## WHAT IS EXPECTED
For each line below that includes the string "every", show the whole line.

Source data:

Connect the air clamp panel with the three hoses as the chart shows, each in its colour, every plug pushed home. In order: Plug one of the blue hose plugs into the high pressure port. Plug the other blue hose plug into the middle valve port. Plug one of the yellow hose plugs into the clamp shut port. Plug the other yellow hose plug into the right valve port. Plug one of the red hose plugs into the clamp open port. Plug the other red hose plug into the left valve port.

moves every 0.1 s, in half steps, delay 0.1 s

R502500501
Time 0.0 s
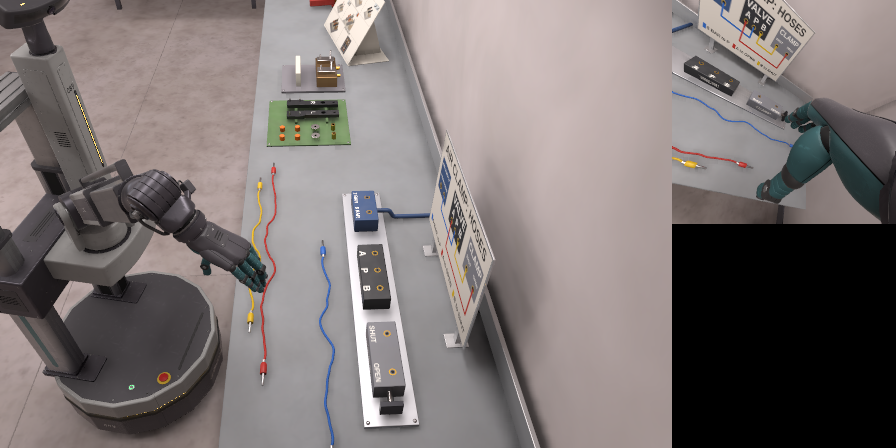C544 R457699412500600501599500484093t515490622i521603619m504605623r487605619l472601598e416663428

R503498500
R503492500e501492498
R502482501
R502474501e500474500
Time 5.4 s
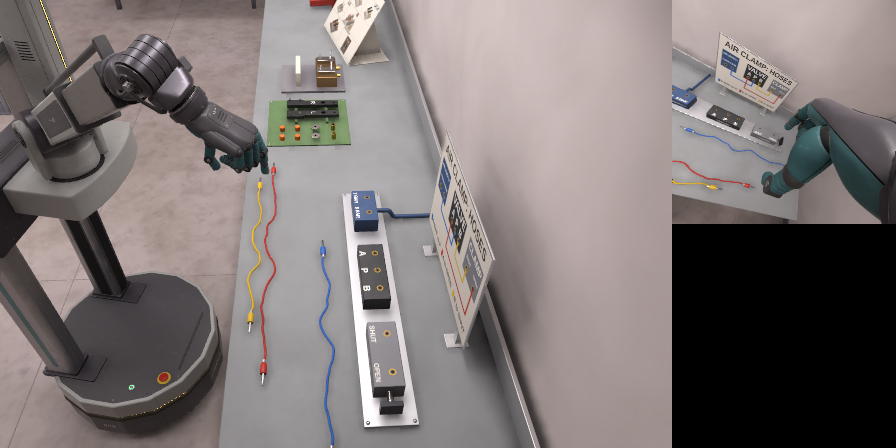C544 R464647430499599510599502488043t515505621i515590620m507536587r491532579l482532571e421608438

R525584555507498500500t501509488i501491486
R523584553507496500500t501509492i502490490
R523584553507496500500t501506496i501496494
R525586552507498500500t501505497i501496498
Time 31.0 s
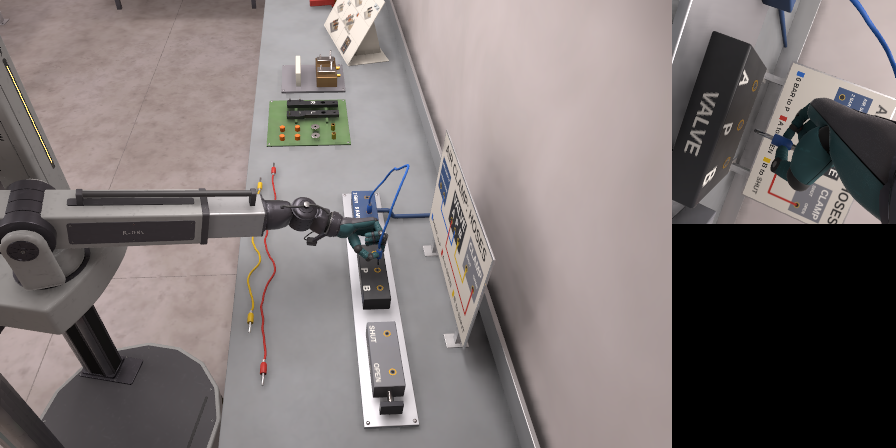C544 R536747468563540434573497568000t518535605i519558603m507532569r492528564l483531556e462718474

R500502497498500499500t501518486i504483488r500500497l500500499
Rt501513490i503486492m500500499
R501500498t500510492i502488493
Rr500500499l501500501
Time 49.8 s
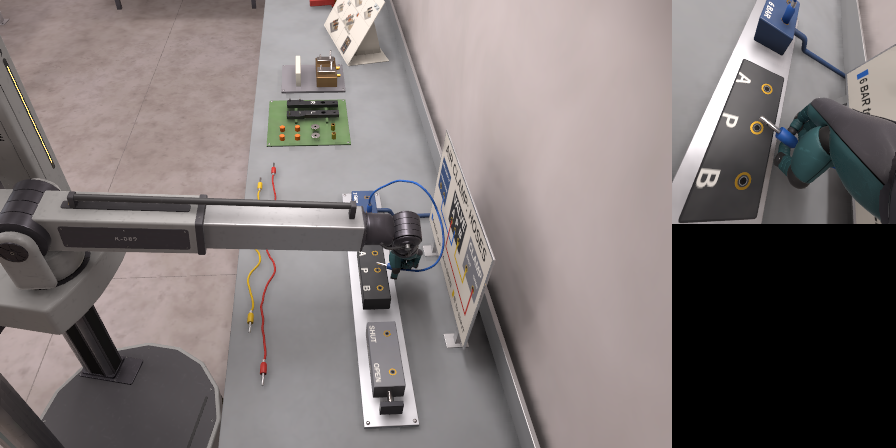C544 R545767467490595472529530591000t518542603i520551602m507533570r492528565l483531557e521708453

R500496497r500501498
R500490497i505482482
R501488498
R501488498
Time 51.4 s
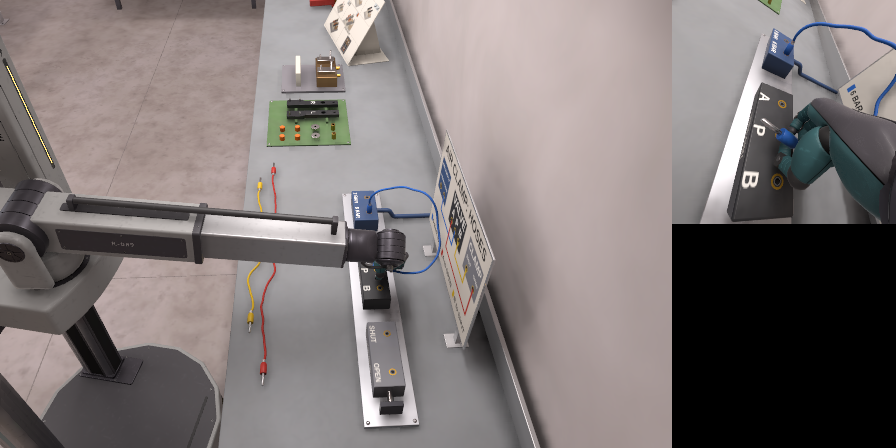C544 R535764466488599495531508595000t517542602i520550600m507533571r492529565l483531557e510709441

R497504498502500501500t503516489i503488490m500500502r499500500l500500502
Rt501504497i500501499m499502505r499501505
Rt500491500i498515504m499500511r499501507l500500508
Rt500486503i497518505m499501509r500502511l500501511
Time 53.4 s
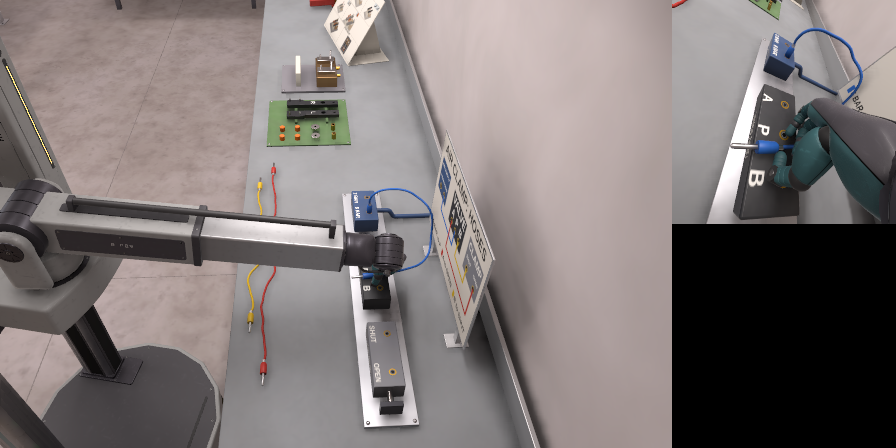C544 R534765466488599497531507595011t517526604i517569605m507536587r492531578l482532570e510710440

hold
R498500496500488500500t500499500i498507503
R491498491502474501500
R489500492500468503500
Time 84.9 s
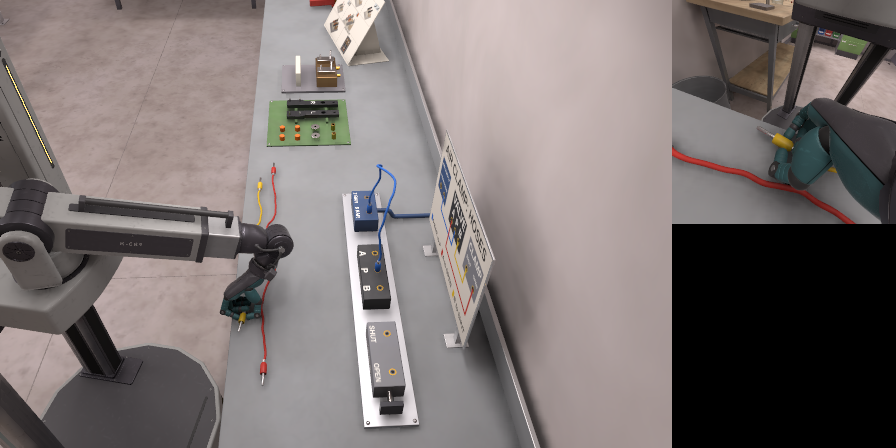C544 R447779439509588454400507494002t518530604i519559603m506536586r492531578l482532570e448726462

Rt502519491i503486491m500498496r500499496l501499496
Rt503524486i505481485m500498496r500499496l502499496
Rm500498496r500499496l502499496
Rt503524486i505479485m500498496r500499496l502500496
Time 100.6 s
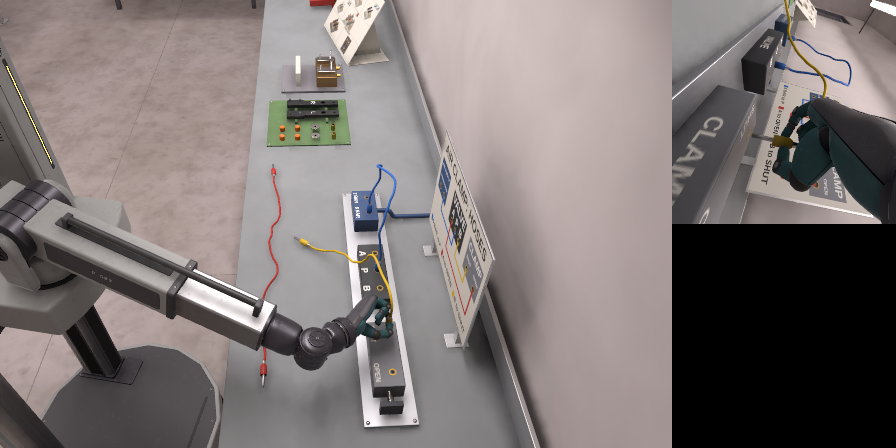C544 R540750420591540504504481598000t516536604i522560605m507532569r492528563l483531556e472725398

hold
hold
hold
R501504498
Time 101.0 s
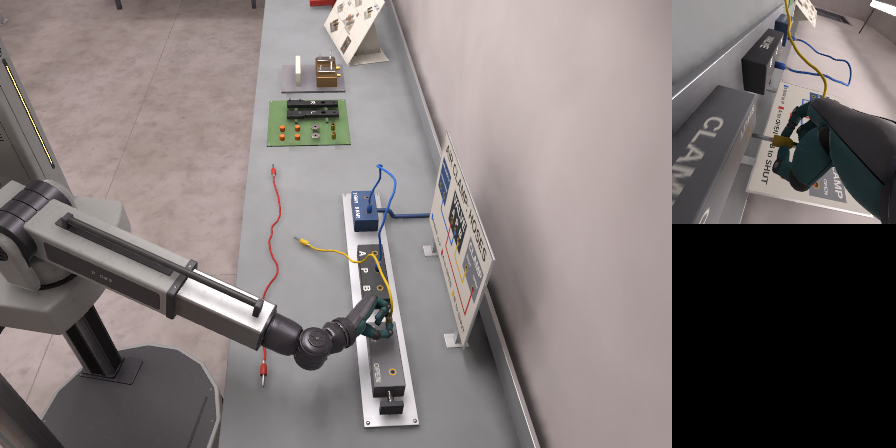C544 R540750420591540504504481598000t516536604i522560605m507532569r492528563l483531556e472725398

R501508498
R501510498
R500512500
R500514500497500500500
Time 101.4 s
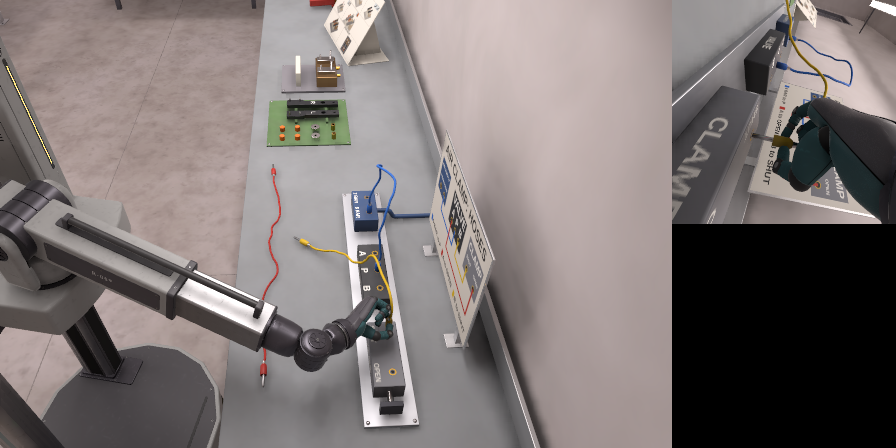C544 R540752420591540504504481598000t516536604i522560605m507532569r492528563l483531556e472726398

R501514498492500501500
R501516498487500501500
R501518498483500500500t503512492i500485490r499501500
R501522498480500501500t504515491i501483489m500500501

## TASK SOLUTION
Connect the air clamp panel with the three hoses as the chart shows, each in its colour, every plug pushed home. In order: Plug one of the blue hose plugs into the high pressure port. Plug the other blue hose plug into the middle valve port. Plug one of the yellow hose plugs into the clamp shut port. Plug the other yellow hose plug into the right valve port. Plug one of the red hose plugs into the clamp open port. Plug the other red hose plug into the left valve port.
moves every 0.1 s, in half steps, delay 0.1 s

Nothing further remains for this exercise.